Wireless power transfer using Inductive coupling technology.
Inductive coupling refers to the transfer of energy from one
circuit component to another through a shared magnetic field. A
change in current flow through one device induces current flow in
the other device. The two devices may be physically contained in a
single unit, as in the primary and secondary sides of a
transformer, or may be separated as in the antenna on a transmitter
and a receiver. Coupling may be intentional or unintentional.
Unintentional coupling is called cross-talk, and is a form of
interference. Using intelligent inductive power technology
overcomes historic limitations of inductive coupling by using
resonance-seeking circuitry that dynamically seeks and optimizes
power transfer under multiple, varying load conditions and spatial
configurations. Conventional inductive coupling typically requires
careful "tuning" of the power supply circuit with the device being
powered. Only minor variations in the physical positioning and
power requirements of the inductively powered devices are
tolerated. Any variation in either the load or the positioning of
the power supply relative to the device can severely impact
performance. This method of contact is shown if FIG. 2.
[0039] The inductive coupling technology includes an intelligent
feedback and control system, communicating with individual devices
in real time, which allows the technology to determine not only
power needs, but also factors such as age of a battery or device
and charging lifecycles on an individual basis in order to supply
the optimal amount of power to keep a device at peak efficiency.

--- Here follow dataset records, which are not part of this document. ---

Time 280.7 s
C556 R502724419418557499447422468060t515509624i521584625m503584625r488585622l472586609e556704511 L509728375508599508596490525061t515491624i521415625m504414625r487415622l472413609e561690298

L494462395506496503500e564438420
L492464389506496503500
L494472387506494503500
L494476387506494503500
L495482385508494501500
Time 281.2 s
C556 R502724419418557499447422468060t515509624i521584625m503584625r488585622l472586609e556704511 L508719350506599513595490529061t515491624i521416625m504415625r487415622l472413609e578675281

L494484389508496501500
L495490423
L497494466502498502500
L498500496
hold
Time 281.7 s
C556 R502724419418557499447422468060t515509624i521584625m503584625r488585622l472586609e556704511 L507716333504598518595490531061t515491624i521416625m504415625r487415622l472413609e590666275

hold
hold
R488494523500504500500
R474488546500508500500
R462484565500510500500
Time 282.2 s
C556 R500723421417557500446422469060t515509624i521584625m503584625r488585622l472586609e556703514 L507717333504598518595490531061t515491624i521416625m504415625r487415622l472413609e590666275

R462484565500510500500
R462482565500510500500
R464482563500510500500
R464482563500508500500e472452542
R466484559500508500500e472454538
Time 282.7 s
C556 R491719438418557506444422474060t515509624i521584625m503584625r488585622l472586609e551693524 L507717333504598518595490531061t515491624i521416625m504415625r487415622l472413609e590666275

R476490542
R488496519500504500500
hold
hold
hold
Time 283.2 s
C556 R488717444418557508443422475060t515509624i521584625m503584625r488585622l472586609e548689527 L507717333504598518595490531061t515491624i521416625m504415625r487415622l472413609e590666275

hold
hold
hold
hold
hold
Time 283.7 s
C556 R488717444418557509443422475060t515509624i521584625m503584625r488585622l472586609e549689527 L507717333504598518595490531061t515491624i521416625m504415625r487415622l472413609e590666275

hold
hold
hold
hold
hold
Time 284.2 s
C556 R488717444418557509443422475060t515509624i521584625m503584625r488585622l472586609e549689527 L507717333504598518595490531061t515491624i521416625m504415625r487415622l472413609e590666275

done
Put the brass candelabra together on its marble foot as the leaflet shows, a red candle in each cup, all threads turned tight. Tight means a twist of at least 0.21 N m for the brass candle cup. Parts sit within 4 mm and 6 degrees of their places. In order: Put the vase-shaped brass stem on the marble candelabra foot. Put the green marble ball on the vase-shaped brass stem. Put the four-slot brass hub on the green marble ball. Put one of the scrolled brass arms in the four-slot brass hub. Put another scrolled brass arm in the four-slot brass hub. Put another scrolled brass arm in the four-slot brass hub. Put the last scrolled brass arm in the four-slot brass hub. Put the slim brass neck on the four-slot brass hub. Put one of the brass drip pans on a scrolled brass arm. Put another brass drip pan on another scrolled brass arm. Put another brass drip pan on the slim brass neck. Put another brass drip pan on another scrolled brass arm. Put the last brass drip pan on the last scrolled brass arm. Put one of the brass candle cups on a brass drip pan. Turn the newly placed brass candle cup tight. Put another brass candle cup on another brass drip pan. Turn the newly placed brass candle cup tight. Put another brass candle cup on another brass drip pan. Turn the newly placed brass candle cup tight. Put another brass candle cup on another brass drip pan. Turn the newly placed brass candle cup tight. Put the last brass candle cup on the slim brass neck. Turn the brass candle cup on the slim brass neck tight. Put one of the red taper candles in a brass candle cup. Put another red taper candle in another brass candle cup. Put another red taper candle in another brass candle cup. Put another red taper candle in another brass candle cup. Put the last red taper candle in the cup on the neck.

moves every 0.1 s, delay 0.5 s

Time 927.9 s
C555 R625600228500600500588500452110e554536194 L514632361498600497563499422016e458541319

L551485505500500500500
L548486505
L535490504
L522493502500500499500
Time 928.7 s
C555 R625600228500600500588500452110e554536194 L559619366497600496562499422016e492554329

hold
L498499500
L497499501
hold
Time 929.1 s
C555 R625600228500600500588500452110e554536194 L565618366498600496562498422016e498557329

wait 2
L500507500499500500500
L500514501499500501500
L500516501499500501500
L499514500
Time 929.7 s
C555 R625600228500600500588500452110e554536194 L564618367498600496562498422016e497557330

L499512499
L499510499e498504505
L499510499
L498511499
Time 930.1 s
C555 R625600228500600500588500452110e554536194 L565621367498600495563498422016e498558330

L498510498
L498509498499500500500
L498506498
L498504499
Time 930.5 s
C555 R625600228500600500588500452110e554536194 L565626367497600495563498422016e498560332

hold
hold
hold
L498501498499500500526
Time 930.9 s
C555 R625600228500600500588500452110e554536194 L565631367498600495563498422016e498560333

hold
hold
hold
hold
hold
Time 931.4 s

For example, in an accessory rail application, a primary coil could
be embedded into the mounting rail and the secondary coil could be
embedded in the accessory's rail grabber. This would facilitate
wireless power transfer and the ability to attach or remove various
accessories to the rail system. This capability can be utilized to
produce a very robust and flexible power distribution system for
equipment operated in harsh environments. The technology is robust
and could be effectively integrated with modern weapon systems to
lighten the warfighters' load.
[0040] The devices that attach to the weapons use the MIL-STD-1913
rail. The current attachment rail can hold devices such as
spotlights and flashlights, laser pointers, reflex optics, night
vision systems, and other devices, each with unique power
requirements that require soldiers to carry multiple batteries for
each accessory. The innovation of the communication and power
transfer system resides in the ability to power multiple devices
(with different power requirements) from a single source, while
maintaining the standard attachment modularity of existing devices
and reducing the soldier's load by eliminating the need for
multiple batteries.
[0041] A non-powered accessory rail profile is modified by milling
a slot along its length; then a power buss is constructed taking
electricity from a centralized location and distributing it to
electrical contacts located along the milled slot, such that
accessories can pick up power when attached to the rail.
[0042] Based on the intended application, corrosion resistance,
chemical contaminant resistance, operating temperature ranges,
humidity resistance, rain resistance, mud, ice and abrasion
resistance are achieved by selecting appropriate contact materials
and covering the PCB, switch contacts and associated circuitry with
a suitable flexible cover, sealed to the rail.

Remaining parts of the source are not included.